Питу никогда не думал о том, как он одет. В доме тетушки Анжелики зеркала отсутствовали, а поскольку в отличие от прекрасного Нарцисса Питу не имел ни малейших поползновений влюбиться в самого себя, то ему никогда и не приходило в голову глядеться в источники, над которыми он устанавливал намазанные клеем ловушки.

Но после того как м-ль Катрин попросила Питу пойти с ней на танцы, после того как она упомянула об элегантном кавалере де Шарни, рассказала про чепцы, благодаря которым рассчитывает стать еще красивее, он взглянул на себя в зеркало, пришел в уныние от ветхости своего туалета и задумался, чем может он дополнить свою природную привлекательность.

К сожалению, на этот вопрос никакого ответа Питу не сумел найти. Его одежда пришла в полную негодность. Но на новую одежду нужны деньги, а у Питу в жизни не было ни гроша.

Питу знал, что, оспаривая награду за игру на свирели или за стихи, пастушки увенчивали себя розами, однако подумал, и вполне справедливо, что венок, как бы ни был он ему к лицу, лишь подчеркнет убогость его наряда.

В воскресенье в восемь утра Питу сидел и ломал голову, каким образом ему приукрасить себя, и тут произошел приятный сюрприз: вошел Делоруа и повесил на стул небесно-голубые кафтан и панталоны, а также длинный белый в красную полоску жилет.

Следом вошла белошвейка и положила на второй стул сорочку и галстук; ежели сорочка окажется впору, она сошьет полдюжины таких же.

Это был час сюрпризов: за белошвейкой явился шляпник. Он принес маленькую треуголку по самой последней моде, ладную и элегантную, одним словом, какую могли сделать только у г-на Корню, лучшего шляпника Виллер-Котре.

Затем было явление сапожника, положившего к ногам Питу пару сшитых специально для него башмаков с серебряными пряжками.

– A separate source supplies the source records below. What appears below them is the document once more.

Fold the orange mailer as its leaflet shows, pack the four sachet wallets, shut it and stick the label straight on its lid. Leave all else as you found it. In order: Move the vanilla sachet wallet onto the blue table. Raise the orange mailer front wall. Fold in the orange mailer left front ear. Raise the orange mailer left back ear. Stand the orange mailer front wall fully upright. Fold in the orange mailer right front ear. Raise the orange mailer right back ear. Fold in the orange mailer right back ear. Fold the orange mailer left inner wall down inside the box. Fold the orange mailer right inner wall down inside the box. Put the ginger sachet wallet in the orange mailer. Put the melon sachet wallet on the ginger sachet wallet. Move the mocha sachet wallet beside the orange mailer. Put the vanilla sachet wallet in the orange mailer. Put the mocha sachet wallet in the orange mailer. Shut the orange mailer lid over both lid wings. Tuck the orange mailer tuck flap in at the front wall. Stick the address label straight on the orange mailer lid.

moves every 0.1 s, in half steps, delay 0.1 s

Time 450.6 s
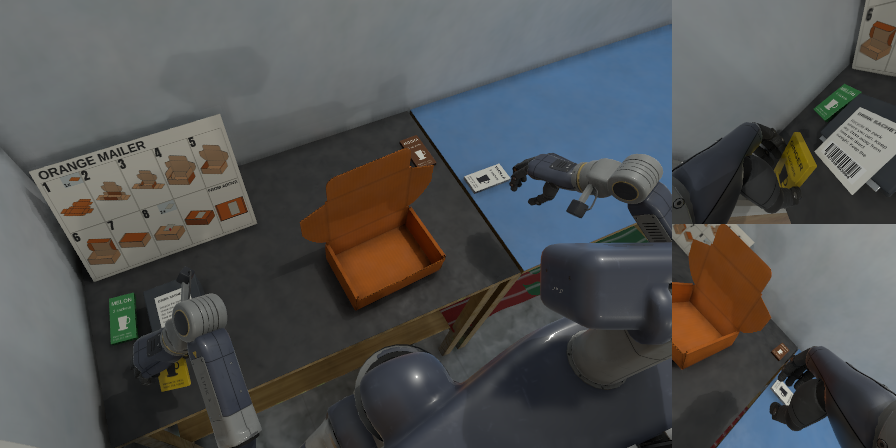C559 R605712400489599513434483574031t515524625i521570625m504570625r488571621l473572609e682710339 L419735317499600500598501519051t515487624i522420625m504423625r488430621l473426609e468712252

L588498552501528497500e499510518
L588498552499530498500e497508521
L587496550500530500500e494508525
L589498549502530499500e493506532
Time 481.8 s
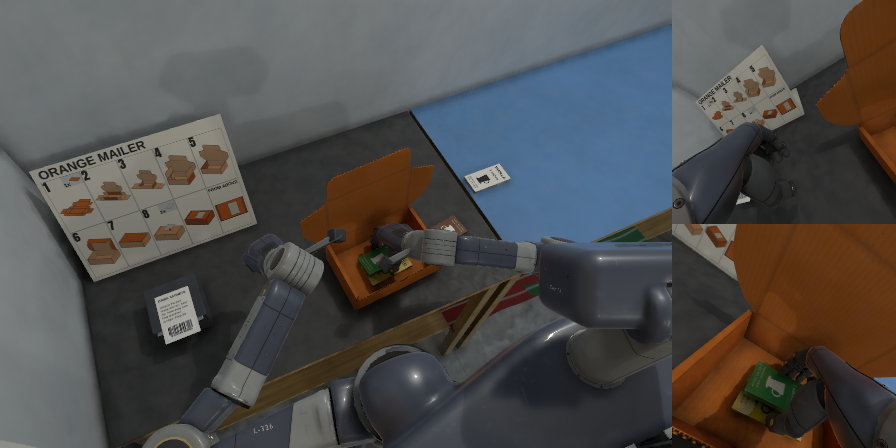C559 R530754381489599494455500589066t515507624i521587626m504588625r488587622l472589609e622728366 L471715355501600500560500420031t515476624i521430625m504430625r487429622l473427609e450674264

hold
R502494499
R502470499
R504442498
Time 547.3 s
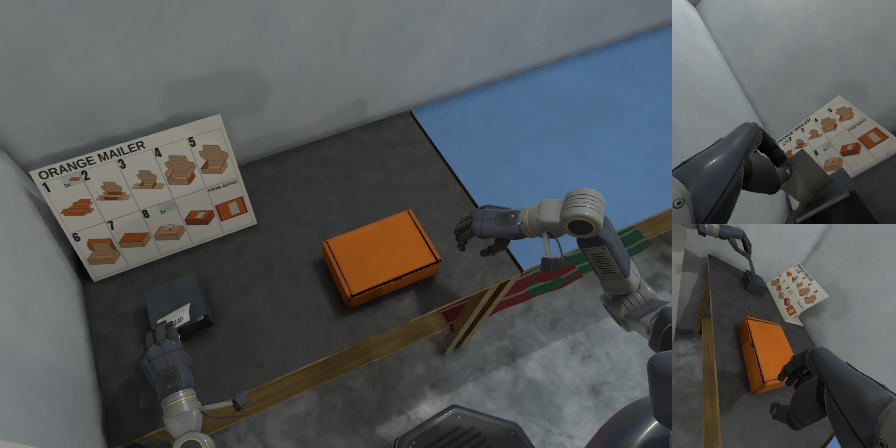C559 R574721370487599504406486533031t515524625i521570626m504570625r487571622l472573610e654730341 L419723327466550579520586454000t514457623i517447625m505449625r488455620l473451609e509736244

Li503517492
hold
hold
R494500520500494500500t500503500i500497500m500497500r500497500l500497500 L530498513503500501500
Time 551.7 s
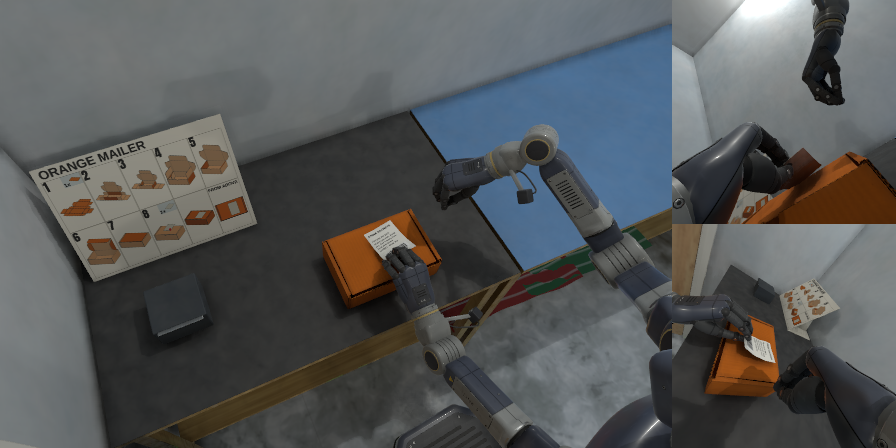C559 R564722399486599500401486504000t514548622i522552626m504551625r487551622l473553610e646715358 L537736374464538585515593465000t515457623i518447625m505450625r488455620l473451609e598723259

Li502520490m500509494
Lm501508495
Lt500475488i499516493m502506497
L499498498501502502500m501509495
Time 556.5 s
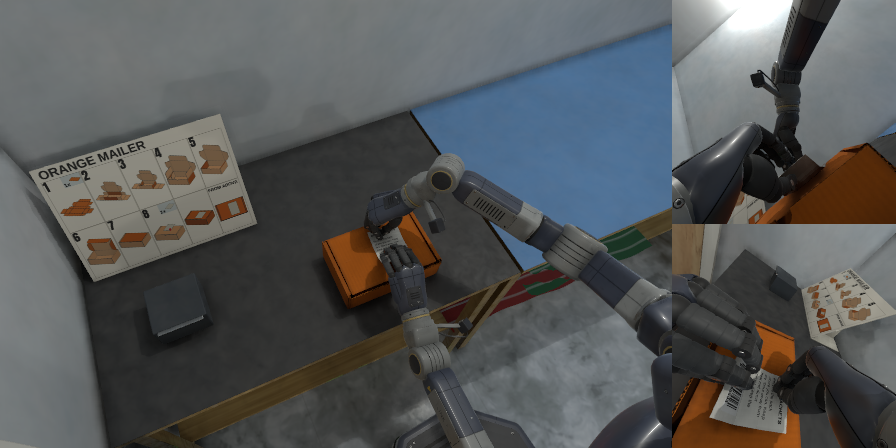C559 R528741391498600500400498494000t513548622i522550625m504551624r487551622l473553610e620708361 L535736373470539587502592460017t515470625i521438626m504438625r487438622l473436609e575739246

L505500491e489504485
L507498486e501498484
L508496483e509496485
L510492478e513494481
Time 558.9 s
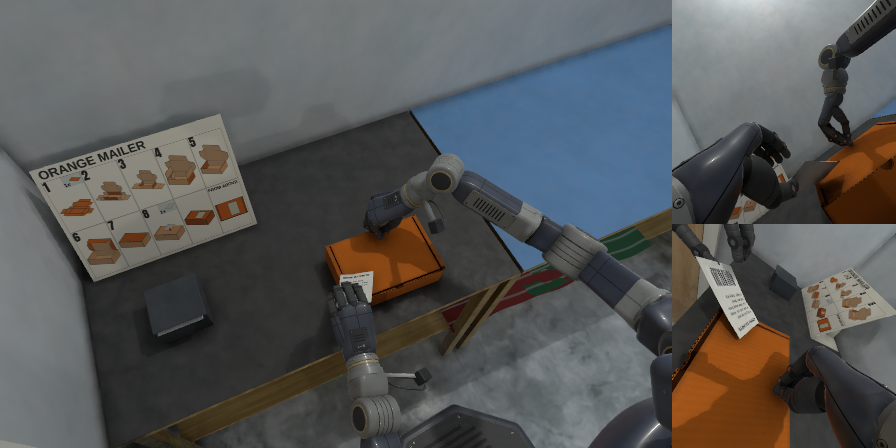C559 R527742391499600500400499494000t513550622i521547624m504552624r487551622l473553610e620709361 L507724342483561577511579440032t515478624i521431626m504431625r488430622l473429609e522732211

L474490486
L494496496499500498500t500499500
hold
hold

Питу был потрясен и не мог поверить, что все это великолепие предназначается ему. Даже в самых дерзких своих мечтах он не осмеливался возноситься до подобного гардероба. Слезы навернулись ему на глаза, и он только и смог пробормотать:

– Ах, мадемуазель Катрин, мадемуазель Катрин, я никогда не забуду того, что вы сделали для меня.

Все было прекрасно, все было сшито словно в точности на Питу, кроме башмаков, которые оказались малы, вдвое меньше, чем нужно. Сапожник г-н Лодро снял мерку для них с ноги своего сына, который был на четыре года старше Питу.

Наш герой, узнав о таком своем превосходстве над Лодро-младшим, было возгордился, но эта вспышка гордости тут же погасла при мысли, что на танцы ему придется идти либо босиком, либо в старых башмаках, а это ни в коей мере не сочетается с его новым нарядом. Однако тревога его длилась недолго. Дело было улажено с помощью пары башмаков, заказанных для папаши Бийо и принесенных вместе с башмаками Питу. По счастью, у папаши Бийо и у Питу ноги оказались одинакового размера, что постарались скрыть от фермера из боязни, как бы он не оскорбился.

Пока Питу облачался в новый роскошный наряд, вошел парикмахер. Он разделил желтые волосы Питу на три части: средней и самой значительной предназначено было ниспадать в форме хвоста на воротник, а боковым – ниспадать вдоль висков, и это носило не слишком поэтическое название «собачьи уши», но что поделать, таково название.

А сейчас признаемся: когда Питу, причесанный, завитой, с хвостом и собачьими ушами, в голубом кафтане и голубых панталонах, бело-розовом жилете и сорочке с жабо подошел к зеркалу, то не узнал себя и оглянулся, желая увериться, не снизошел ли на землю Адонис[45] собственной персоной.

вернуться

45

Адонис (греч. миф.) – прекрасный юноша, из-за которого вступили в соперничество богиня любви Афродита и владычица подземного царства Персефона.